Inleiding

In Nederland wonende belastingplichtigen met de 30%-regeling konden tot 2025 (of tot 2027 middels overgangsrecht) kiezen voor de partieel buitenlandse belastingplicht. Hierdoor worden zij in box 2 (aanmerkelijk belang) en 3 (sparen en beleggen) als niet-inwoner beschouwd. In box 3 is dan veelal geen belasting verschuldigd, omdat niet-inwoners niet belast zijn over bank- en spaartegoeden en beleggingen. Voor het overige, dus voor box 1 en ook voor het onderling toerekenen tussen fiscale partners van bepaalde inkomsten en vermogen (vrije toerekening) en persoonsgebonden aftrekposten (zoals giften en alimentatie), worden zij gewoon als inwoner behandeld.

Een uitzondering op dit laatste geldt voor Amerikanen die kwalificeren als partieel buitenlands belastingplichtige. Zij worden in box 1 als beperkt binnenlands belastingplichtige beschouwd, omdat zij (enkel) voor toepassing van het belastingverdrag als inwoner van de VS worden beschouwd. Hierdoor zijn zij over bijvoorbeeld arbeidsinkomen alleen belast voor zover Nederland hierover mag heffen (Nederlandse werkdagen). Iets soortgelijks geldt ook voor andere inwoners die ingevolge Nederlandse wetgeving als inwoner kwalificeren maar volgens een belastingverdrag inwoner zijn van het andere land en ook voor bepaalde bijzondere groepen werknemers zoals (diplomatieke en consulaire) ambtenaren.

Partieel buitenlandse belastingplicht en vrije toerekening

In gevallen waarin één van de fiscale partners de 30%-regeling genoot en de andere niet, was het in de praktijk gebruikelijk om het gehele box 3 vermogen aan de partner met de 30%-regeling toe te rekenen. Door te kiezen voor partieel buitenlandse belastingplicht was alsdan geen belasting verschuldigd, omdat deze immers als niet-inwoner voor box 3 doeleinden niet belast was over het vermogen (met uitzondering van een Nederlandse (2e) woning).

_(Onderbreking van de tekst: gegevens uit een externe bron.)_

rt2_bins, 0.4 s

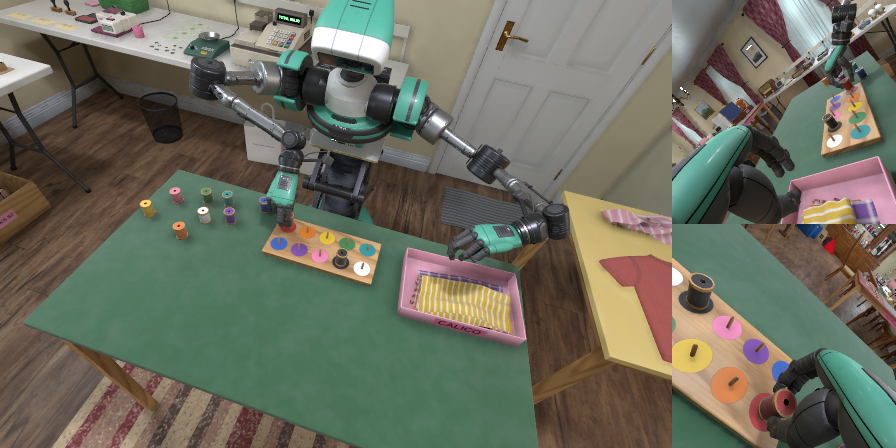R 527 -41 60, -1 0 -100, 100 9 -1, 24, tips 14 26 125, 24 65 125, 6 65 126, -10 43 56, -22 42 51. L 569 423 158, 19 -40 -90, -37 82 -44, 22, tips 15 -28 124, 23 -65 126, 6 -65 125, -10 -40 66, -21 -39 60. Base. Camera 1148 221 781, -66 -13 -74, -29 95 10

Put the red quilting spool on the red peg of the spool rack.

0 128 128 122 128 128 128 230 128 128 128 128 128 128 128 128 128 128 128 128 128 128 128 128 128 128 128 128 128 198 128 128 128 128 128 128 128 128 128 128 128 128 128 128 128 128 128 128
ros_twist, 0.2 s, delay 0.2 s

De Belastingdienst heeft echter op 17 oktober 2025 het standpunt ingenomen dat het voordeel van de partieel buitenlandse belastingplicht uitsluitend geldt voor de partner die gebruikmaakt van de 30%-regeling. De vrije toerekening kan er dus niet toe leiden dat de partner die zelf géén gebruikmaakt van de 30%-regeling indirect meeprofiteert. Hiermee zal voor de partner zonder 30%-regeling het individuele eigendomsaandeel in het vermogen in Box 3 belast zijn; daarbij komt ook het vermogensdeel van minderjarige kinderen dat wordt toegerekend aan voornoemde partner (zonder 30%-regeling) met het ouderlijke gezag (veelal geldt een 50/50 toerekening). De belaste grondslag kan wel worden toegerekend tussen de fiscale partners, echter dat wordt dan regulier belast bij deze belastingplichtige met de 30%-regeling. De gedachte dat door toerekening het partnerdeel (inclusief toegerekend kindsdeel) in een onbelaste box 3 sfeer geraakt, is daarmee verlaten.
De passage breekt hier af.